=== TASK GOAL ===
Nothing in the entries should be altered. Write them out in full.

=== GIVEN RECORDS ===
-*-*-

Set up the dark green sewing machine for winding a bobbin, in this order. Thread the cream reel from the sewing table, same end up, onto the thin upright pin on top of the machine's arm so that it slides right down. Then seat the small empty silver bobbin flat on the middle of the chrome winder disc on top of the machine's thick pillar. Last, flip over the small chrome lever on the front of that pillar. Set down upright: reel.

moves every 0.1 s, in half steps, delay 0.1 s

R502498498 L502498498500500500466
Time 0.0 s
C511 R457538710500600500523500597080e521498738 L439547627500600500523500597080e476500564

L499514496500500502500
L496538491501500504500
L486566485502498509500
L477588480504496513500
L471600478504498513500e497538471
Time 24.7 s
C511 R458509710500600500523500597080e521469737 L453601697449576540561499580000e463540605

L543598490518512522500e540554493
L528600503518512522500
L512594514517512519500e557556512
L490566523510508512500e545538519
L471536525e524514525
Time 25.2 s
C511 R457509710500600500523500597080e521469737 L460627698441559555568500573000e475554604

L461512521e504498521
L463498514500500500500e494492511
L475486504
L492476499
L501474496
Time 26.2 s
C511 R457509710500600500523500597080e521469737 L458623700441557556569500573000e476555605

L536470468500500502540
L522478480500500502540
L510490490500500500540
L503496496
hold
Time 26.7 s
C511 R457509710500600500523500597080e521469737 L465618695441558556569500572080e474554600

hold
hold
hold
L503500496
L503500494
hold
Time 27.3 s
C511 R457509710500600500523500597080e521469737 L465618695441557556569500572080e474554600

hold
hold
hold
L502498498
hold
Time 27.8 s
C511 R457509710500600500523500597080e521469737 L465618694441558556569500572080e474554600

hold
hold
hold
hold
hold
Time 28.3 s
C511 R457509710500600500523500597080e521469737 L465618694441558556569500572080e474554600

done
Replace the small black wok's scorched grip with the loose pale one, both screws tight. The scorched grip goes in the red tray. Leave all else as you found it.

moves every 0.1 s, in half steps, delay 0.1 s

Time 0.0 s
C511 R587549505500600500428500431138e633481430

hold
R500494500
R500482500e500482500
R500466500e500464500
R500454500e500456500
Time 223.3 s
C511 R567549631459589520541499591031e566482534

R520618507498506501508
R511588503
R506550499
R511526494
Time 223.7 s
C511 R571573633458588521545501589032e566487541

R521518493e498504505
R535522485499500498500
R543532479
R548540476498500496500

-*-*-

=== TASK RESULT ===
Set up the dark green sewing machine for winding a bobbin, in this order. Thread the cream reel from the sewing table, same end up, onto the thin upright pin on top of the machine's arm so that it slides right down. Then seat the small empty silver bobbin flat on the middle of the chrome winder disc on top of the machine's thick pillar. Last, flip over the small chrome lever on the front of that pillar. Set down upright: reel.

moves every 0.1 s, in half steps, delay 0.1 s

R502498498 L502498498500500500466
Time 0.0 s
C511 R457538710500600500523500597080e521498738 L439547627500600500523500597080e476500564

L499514496500500502500
L496538491501500504500
L486566485502498509500
L477588480504496513500
L471600478504498513500e497538471
Time 24.7 s
C511 R458509710500600500523500597080e521469737 L453601697449576540561499580000e463540605

L543598490518512522500e540554493
L528600503518512522500
L512594514517512519500e557556512
L490566523510508512500e545538519
L471536525e524514525
Time 25.2 s
C511 R457509710500600500523500597080e521469737 L460627698441559555568500573000e475554604

L461512521e504498521
L463498514500500500500e494492511
L475486504
L492476499
L501474496
Time 26.2 s
C511 R457509710500600500523500597080e521469737 L458623700441557556569500573000e476555605

L536470468500500502540
L522478480500500502540
L510490490500500500540
L503496496
hold
Time 26.7 s
C511 R457509710500600500523500597080e521469737 L465618695441558556569500572080e474554600

hold
hold
hold
L503500496
L503500494
hold
Time 27.3 s
C511 R457509710500600500523500597080e521469737 L465618695441557556569500572080e474554600

hold
hold
hold
L502498498
hold
Time 27.8 s
C511 R457509710500600500523500597080e521469737 L465618694441558556569500572080e474554600

hold
hold
hold
hold
hold
Time 28.3 s
C511 R457509710500600500523500597080e521469737 L465618694441558556569500572080e474554600

done
Replace the small black wok's scorched grip with the loose pale one, both screws tight. The scorched grip goes in the red tray. Leave all else as you found it.

moves every 0.1 s, in half steps, delay 0.1 s

Time 0.0 s
C511 R587549505500600500428500431138e633481430

hold
R500494500
R500482500e500482500
R500466500e500464500
R500454500e500456500
Time 223.3 s
C511 R567549631459589520541499591031e566482534

R520618507498506501508
R511588503
R506550499
R511526494
Time 223.7 s
C511 R571573633458588521545501589032e566487541

R521518493e498504505
R535522485499500498500
R543532479
R548540476498500496500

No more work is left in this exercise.